Level 2+ Foundation:
Level 2+ has not only served a vital role as a revenue generator for AV software suppliers in recent years, but it has also given AV software developers access to mass volumes of data generated by passenger vehicles in operation that feature their Level 2+ software. This has been essential in refining algorithms for perception and path planning, building crowd-sourced maps, securing evidence for superhuman safety, etc., all of which has become the key foundation for a successful Level 4 rollout. This has been a cornerstone of Momenta’s strategy since its founding, which it refers to as its “flywheel” approach.

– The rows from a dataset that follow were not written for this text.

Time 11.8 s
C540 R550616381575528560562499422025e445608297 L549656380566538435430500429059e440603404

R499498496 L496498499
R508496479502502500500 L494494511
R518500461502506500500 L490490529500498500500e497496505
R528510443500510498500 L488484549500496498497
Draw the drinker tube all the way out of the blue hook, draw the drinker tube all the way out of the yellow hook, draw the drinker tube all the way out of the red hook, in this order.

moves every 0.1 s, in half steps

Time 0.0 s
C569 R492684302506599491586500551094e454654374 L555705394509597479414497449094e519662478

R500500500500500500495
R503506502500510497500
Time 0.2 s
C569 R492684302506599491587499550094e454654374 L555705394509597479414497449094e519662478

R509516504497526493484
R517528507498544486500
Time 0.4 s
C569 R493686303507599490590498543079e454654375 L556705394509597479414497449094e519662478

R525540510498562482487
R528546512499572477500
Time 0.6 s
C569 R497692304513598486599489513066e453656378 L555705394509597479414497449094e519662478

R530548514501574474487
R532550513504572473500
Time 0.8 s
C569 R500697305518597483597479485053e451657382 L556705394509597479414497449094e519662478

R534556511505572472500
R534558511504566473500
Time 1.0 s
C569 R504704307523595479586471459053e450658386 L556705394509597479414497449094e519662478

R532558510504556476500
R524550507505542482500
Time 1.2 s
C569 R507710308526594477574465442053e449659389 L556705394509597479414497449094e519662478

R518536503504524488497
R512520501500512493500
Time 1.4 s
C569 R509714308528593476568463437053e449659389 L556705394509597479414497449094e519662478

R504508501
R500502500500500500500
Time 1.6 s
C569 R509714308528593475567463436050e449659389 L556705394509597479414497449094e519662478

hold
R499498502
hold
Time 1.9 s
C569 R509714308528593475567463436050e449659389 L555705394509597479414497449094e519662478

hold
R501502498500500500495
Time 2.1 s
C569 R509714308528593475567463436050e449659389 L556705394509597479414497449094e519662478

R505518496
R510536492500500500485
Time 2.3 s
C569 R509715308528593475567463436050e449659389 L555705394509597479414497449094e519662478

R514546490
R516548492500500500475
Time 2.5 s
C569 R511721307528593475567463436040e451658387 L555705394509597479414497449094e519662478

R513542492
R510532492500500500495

Passenger Vehicle Traction:
A secondary advantage of a Level 2+ approach has been to forge deeper relationships between AV software developers and passenger vehicle OEMs. The progress of AV development in the past 5 years has had the effect of narrowing the hardware specifications of Level 2+ passenger vehicles and Level 4 robotaxis, with a common platform between both implementations, which is supplemented with redundancy in the form of tertiary sensors (typically Light Detection and Ranging (LiDAR) and some imaging radar) for unsupervised robotaxi deployments. As a result, AV software developers that have proven traction for Level 2+ implementations with passenger vehicle OEMs have a strong foundation with which to approach robotaxi operators, minimizing the additional engineering work that the ride-hailing operator might have to undertake to adapt the vehicle for its robotaxi applications. As Grab made clear in its announcement of the Momenta partnership:
Globally, the large-scale deployment of autonomous driving technology services has long been constrained by high costs of vehicle modification and hardware integration. Through deep cooperation with leading automakers, Momenta has integrated L4-level autonomous driving capabilities into mass-produced vehicle models, enabling an autonomous driving technology solution that can be deployed without costly post-production modifications.
Uber’s selection of the NVIDIA Hyperion 10 platform gave it access to multiple OEMs as manufacturing partners, which had already begun development with the Hyperion platform for passenger vehicle deployments. Furthermore, Mobileye’s close relationship with multiple Volkswagen brands has made it easy for Uber in the United States and Ruter in Europe to deploy Mobileye’s Drive platform with Volkswagen MOIA enabling factory line installation of the key enabling technologies. It is clear, therefore, that AV developers wishing to gain more traction in the robotaxi space must, in fact, prioritize traction in the passenger vehicle space, leveraging the manufacturing capability of OEM partners to reduce the cost of entry to driverless operation for would-be ride-hailing customers.
Scalability:
Southeast Asia is a highly diverse region, with a variety of driving cultures, regulations, common practices, and styles. Momenta’s focus on end-to-end AI is appealing to any ride-hailing operator wanting to quickly scale and transplant success in one country into parallel markets.